Sto parlando del loglio, Lolium temulentum, più conosciuto come zizzania.
La pericolosità di questa pianta infestante è
ben nota fin dai tempi antichi, soprattutto per l'alto potere intossicante.
Infatti, il termine temulentum (ubriacante) è riferito agli
effetti derivanti dall'ingestione di farine contaminate da funghi, ma di quale fungo
si tratta?
Molti casi di psicosi collettiva, con allucinazioni e successiva visione di streghe e demoni, seguiti da processi inquisitori e sentenze di morte, sono stati causati da ingestione di farine contenente il Claviceps! Ricordate le Streghe di Salem? Ci sono anche casi italiani sia chiaro!
Inoltre il loglio è protagonista della “Parabola
del grano e la zizzania”, nel vangelo secondo Matteo (capitolo 13 versetti
da 24 a 30), a cui vi rimando.
Da questa parabola deriva il noto modo di dire
"Seminare zizzania", cioè disseminare di elementi conflittuali
e critici un determinato scenario relazionale rimanendo nell'ombra.
Da essa deriva anche il detto "Separare
il grano dal loglio", ossia separare le parti di qualità da quelle
dannose tra esse nascoste. Dante cita la malapianta almeno in due
occasioni: Purgatorio
II, 124 e Paradiso
XII, 119. L'influenza della parabola nella storia della
cultura letteraria e popolare è complessivamente enorme.
Il binomio linneiano
Phytolacca americana ci dice già molto, si tratta di una pianta
nativa del Nord America; tutte le parti della pianta risultano tossiche per
l'uomo e gli animali domestici.
In Italia è stata
coltivata a partire dal 1642 in Veneto, presso l’Orto Botanico di Padova, è
segnalata come spontaneizzata in Piemonte solo alla fine del XVIII secolo.
E qui caro Don Lisander ti ho ribeccato! Come poteva trovarsi nella vigna di Renzo, nel 1630, l’uva turca che arrivò in Italia dopo quella data?
Ma ti perdoniamo perché una descrizione così bella
non l’avevo mai letta … più alta di
tutte, co' suoi rami allargati, rosseggianti, co' suoi pomposi foglioni
verdecupi, alcuni già orlati di porpora, co' suoi grappoli ripiegati, guarniti
di bacche paonazze al basso, più su di porporine, poi di verdi, e in cima di
fiorellini biancastri.
Ed eccoci arrivati al tasso barbasso o Verbascum thapsus , che, nonostante il nome non è affatto un animale, ma una splendida specie biennale di grandi dimensioni, che presenta grandi foglie lanose a terra, e diverse lunghe spighe ricoperte di vivaci fiori gialli, alcune volte assume anche forme a candelabro!
Il Caravaggio amava
molto questa pianta, la troviamo ad esempio ai piedi di “San Giovanni Battista”

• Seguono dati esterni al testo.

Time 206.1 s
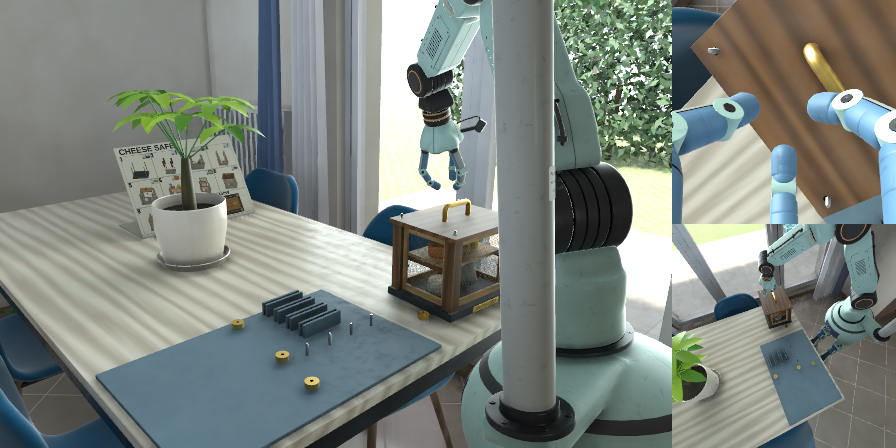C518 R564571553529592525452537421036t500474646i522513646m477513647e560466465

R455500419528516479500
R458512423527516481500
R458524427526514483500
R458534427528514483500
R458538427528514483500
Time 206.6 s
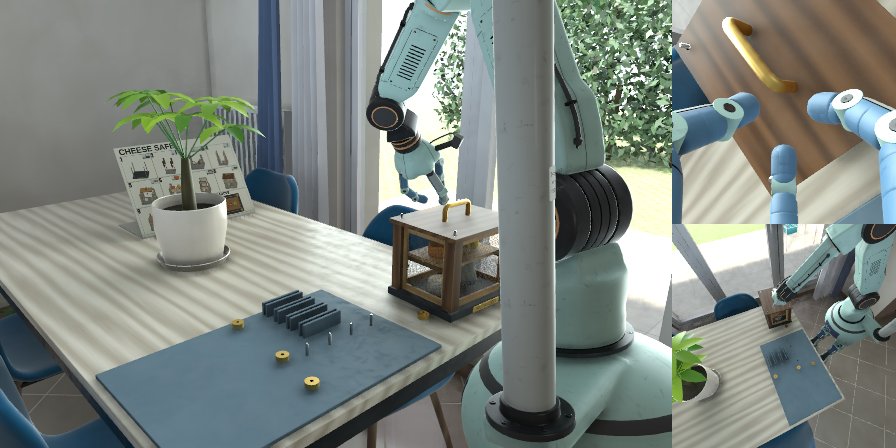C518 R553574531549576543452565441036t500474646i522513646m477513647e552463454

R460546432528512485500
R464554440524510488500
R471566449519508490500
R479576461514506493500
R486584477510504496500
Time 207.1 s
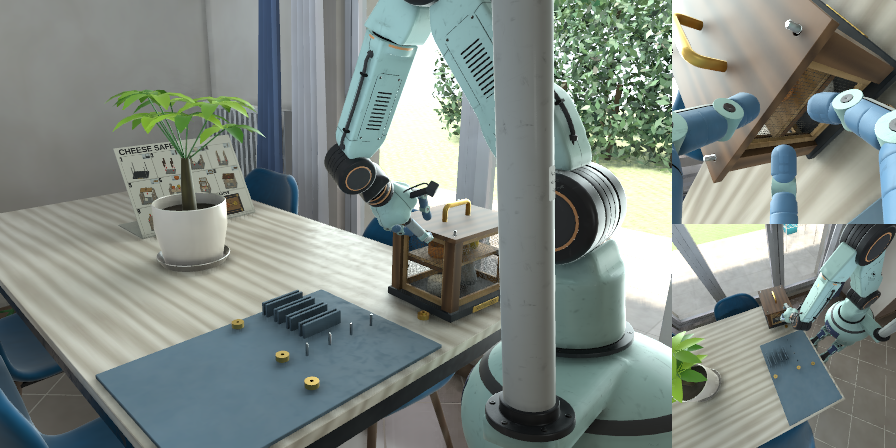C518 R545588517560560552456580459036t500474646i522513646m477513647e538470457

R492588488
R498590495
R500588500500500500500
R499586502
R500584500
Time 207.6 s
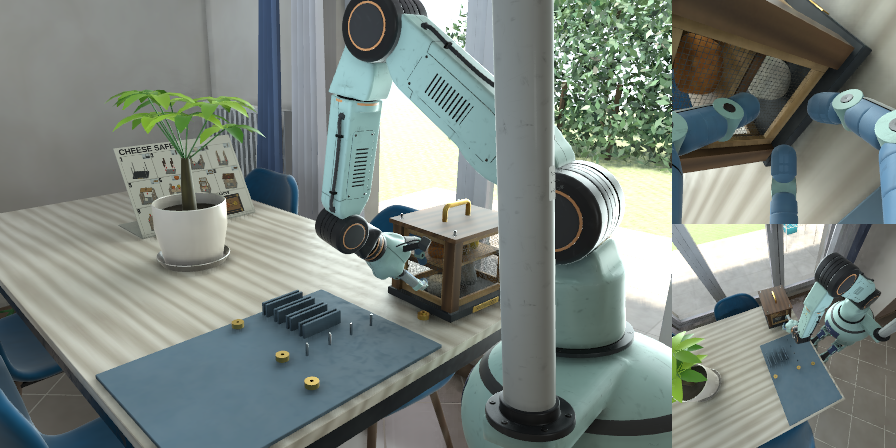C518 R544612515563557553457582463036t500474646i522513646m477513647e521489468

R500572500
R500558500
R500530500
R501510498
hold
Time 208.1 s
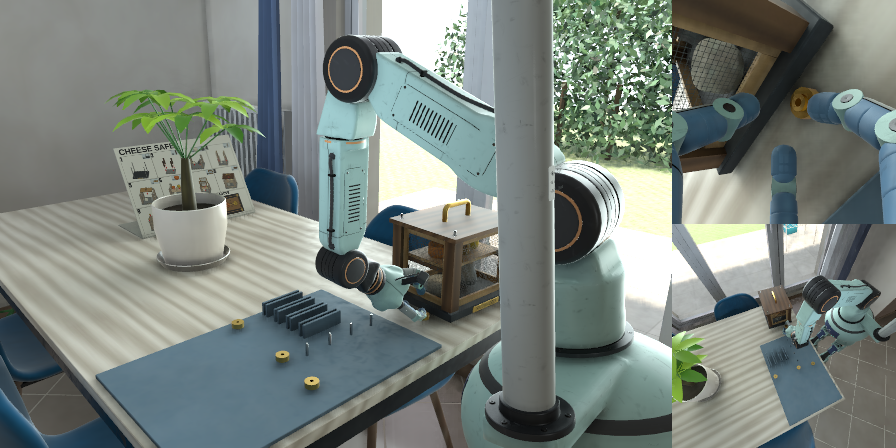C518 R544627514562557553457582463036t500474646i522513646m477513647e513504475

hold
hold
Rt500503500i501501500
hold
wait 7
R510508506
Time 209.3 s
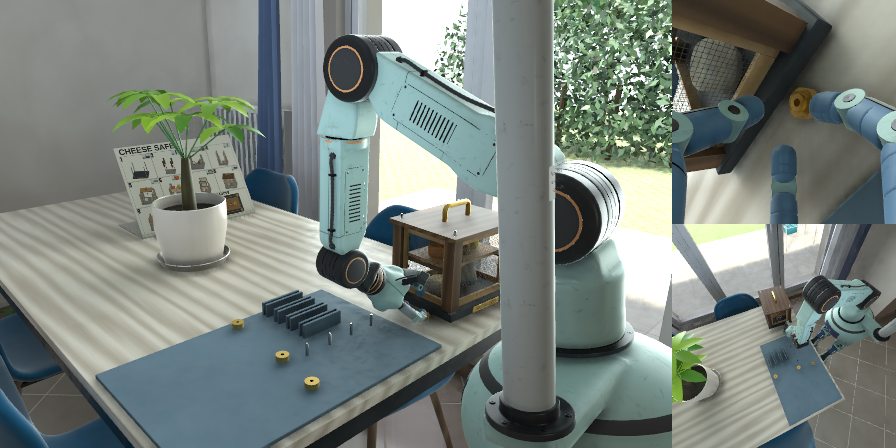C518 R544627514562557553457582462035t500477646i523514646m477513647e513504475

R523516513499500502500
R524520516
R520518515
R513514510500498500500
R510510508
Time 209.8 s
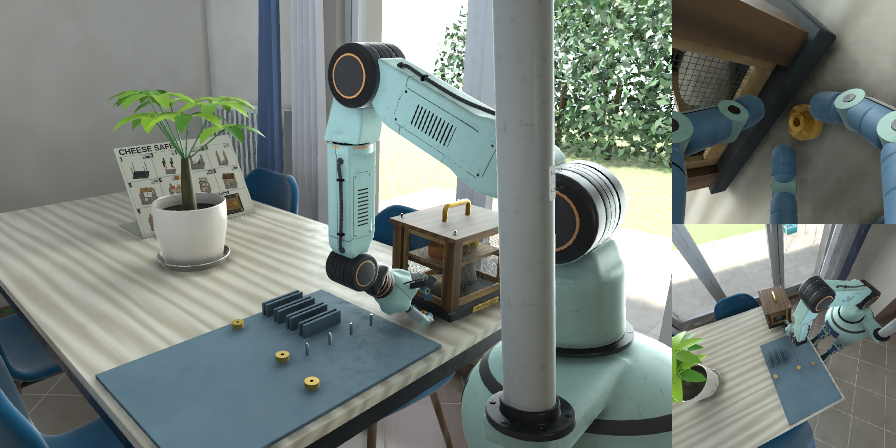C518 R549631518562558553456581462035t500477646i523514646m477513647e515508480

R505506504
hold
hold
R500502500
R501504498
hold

o della Vergine nel “Riposo durante la fuga in Egitto” e comunque questa pianta
aveva un valore simbolico estremamente importante di redenzione e
rinascita.
Termino questa carrellata con il vilucchione
o Convolvulus sepium
È una pianta erbacea perenne rampicante, ha foglie di grandi dimensioni e bellissimi fiori bianchi, la cui corolla, imbutiforme, è lunga fino a 6 cm.
Concludo dicendo che queste mie scoperte mi hanno fatto molto piacere, perché io sono stata una studentessa a cui “I Promessi Sposi” piacevano molto … in buona sostanza faccio parte di quel 2%. Ma devo confessarvi una cosa ... da quando ho scritto questo articolo per Pikaia, mi sono messa ad approfondire la Biografia del Manzoni, ed ho conosciuto un grande uomo, che nessuno dei miei docenti di Lettere al Liceo, mi aveva presentato! Spero proprio che ora le cose vadano diversamente!